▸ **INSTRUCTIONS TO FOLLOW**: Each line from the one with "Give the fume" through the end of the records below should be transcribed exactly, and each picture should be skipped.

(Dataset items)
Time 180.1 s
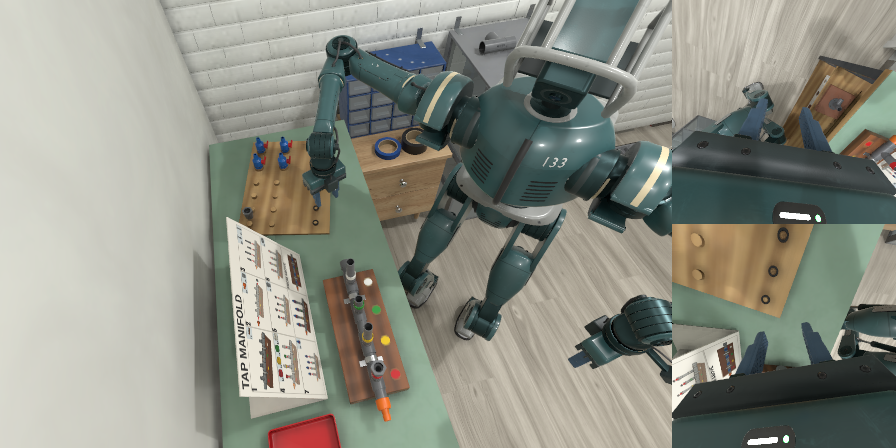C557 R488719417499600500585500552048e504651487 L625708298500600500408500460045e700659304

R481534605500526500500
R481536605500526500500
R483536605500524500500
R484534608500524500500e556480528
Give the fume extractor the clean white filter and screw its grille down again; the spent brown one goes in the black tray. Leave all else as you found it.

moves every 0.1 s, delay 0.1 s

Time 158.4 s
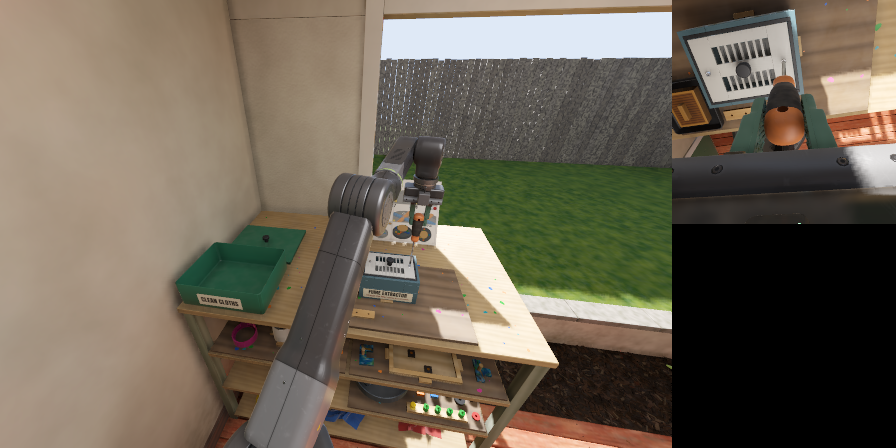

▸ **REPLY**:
Give the fume extractor the clean white filter and screw its grille down again; the spent brown one goes in the black tray. Leave all else as you found it.

moves every 0.1 s, delay 0.1 s

Time 158.4 s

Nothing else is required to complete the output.